Prediction: MALIGNANT

Because:

probability = 0.0035

and the target meaning is:

1 = benign
0 = malignant

This means:

0.35% probability benign
99.65% probability malignant

Since the probability is below 0.5, the model predicts:

MALIGNANT

44. Important Warning

The new_patient values in this example are manually created.

So the prediction is only for testing the code.

In a real medical system, the values should come from real measurements.

This model is for learning purposes only.

It should not be used for real medical diagnosis.


45. Final Results

From one training run, the model produced:

MetricValue
Accuracy95.61%
AUC0.9921
Baseline Accuracy63.16%
Neural Network Accuracy95.61%

Classification report:

ClassPrecisionRecallF1-scoreSupport
0 Malignant0.910.980.9442
1 Benign0.990.940.9672

The result is strong because the neural network performs much better than the baseline model.


46. What I Learned From This Project

This project helped me understand the complete PyTorch binary classification workflow.

Important lessons:

1. Data must be prepared before training.
2. Input features should be scaled.
3. Train/test split is needed for fair evaluation.
4. PyTorch models need tensors.
5. DataLoader helps train using mini-batches.
6. BCEWithLogitsLoss is suitable for binary classification.
7. Sigmoid is used during prediction to convert logits into probabilities.
8. Accuracy alone is not enough.
9. Precision, recall, F1-score, confusion matrix, and ROC curve give better understanding.
10. The trained model and scaler must both be saved for future prediction.

47. Limitations

This project is useful for learning, but it has limitations.

First, the dataset is small.

569 samples

Second, the model architecture is simple.

30 → 32 → 16 → 1

Third, I did not perform hyperparameter tuning.

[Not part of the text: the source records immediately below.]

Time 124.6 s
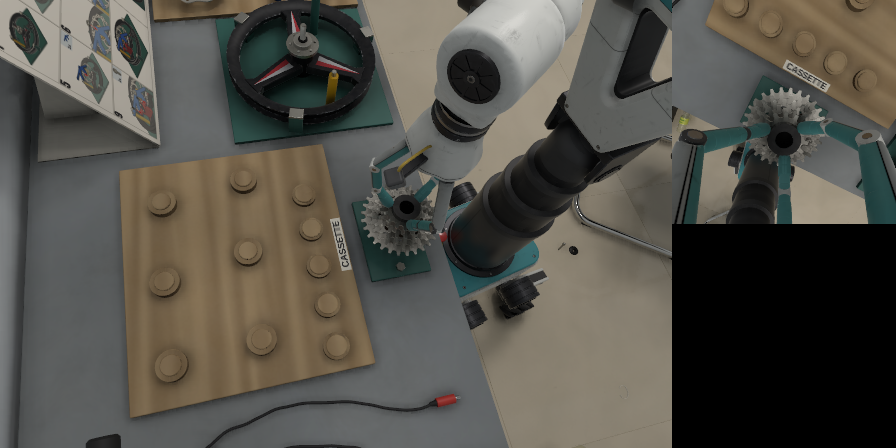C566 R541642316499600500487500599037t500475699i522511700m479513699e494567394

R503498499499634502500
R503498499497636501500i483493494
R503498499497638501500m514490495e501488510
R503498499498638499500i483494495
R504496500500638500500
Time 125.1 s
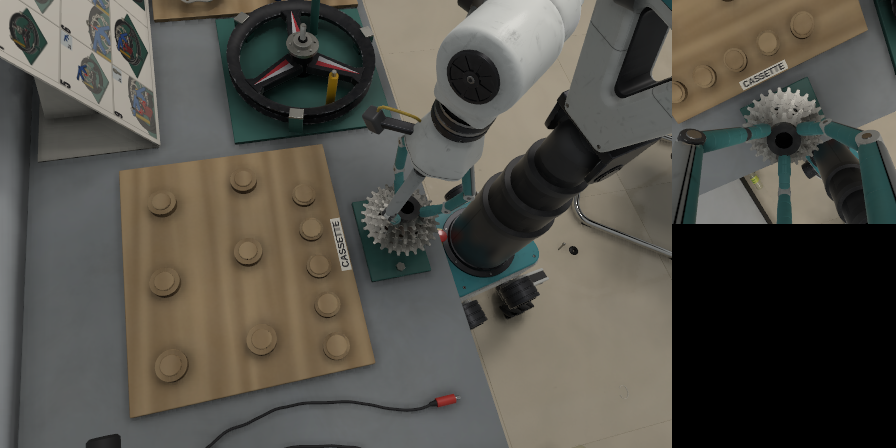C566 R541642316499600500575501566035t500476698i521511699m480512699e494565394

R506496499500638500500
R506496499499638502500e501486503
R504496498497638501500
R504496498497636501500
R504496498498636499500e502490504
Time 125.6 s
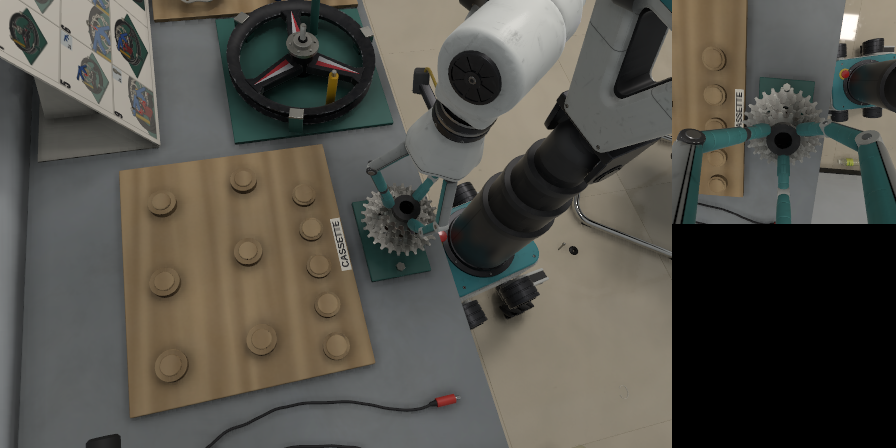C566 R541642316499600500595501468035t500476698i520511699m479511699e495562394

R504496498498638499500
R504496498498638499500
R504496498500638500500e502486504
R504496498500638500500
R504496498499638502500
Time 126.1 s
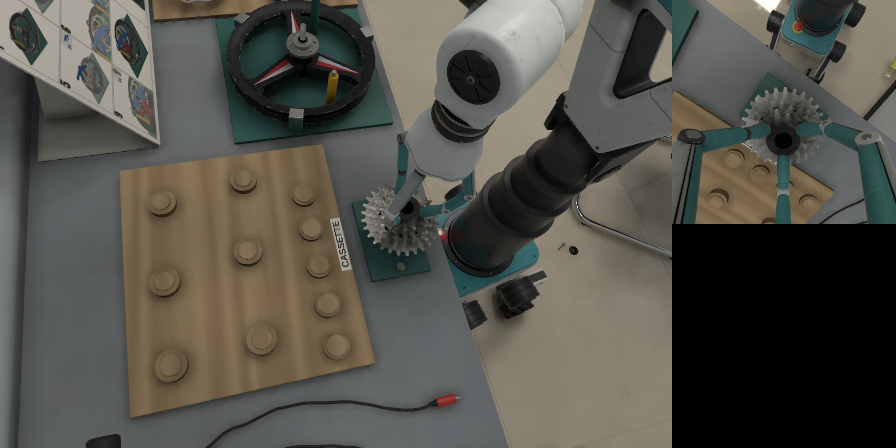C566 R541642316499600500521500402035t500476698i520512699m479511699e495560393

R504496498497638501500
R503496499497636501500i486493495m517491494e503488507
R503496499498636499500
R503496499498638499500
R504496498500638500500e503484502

For example, I did not test many values of:

learning rate
batch size
number of hidden layers
number of neurons
dropout rate

Fourth, this model should not be used for real medical diagnosis.

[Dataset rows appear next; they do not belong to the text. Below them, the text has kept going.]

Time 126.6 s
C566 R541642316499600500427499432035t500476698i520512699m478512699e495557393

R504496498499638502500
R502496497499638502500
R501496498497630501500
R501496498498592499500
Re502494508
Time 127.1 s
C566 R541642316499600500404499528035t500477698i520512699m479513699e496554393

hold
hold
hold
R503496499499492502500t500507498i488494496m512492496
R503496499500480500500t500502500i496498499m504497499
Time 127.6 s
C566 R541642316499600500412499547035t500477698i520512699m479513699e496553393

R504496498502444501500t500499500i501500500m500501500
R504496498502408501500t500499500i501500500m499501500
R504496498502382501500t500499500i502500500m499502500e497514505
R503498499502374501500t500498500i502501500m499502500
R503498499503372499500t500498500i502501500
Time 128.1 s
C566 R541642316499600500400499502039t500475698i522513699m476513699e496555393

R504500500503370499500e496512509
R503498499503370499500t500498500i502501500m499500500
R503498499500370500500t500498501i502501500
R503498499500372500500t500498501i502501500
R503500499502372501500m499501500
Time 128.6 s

It is only a learning project.


48. Future Improvements

Possible improvements include:

1. Add dropout to reduce overfitting.
2. Add validation set.
3. Use early stopping.
4. Try different learning rates.
5. Try different batch sizes.
6. Compare with Logistic Regression.
7. Compare with Random Forest.
8. Use cross-validation.
9. Deploy the model using Flask or FastAPI.
10. Build a simple web interface for prediction.

49. Conclusion

In this project, I built a complete binary classification model using PyTorch.

The project started from data preparation and ended with model saving and unknown data prediction.

The model learned to classify breast tumors as malignant or benign based on 30 input features.

The final model achieved around:

95.61% accuracy
0.9921 AUC score

The baseline accuracy was only around:

63.16%

So the neural network learned useful patterns from the data.

This project is an important step after linear regression because it introduces many real machine learning workflow concepts, including:

classification
train/test split
mini-batch training
loss curves
confusion matrix
ROC curve
AUC
model saving
prediction on unknown data

This makes the project a strong beginner-friendly example for learning PyTorch binary classification.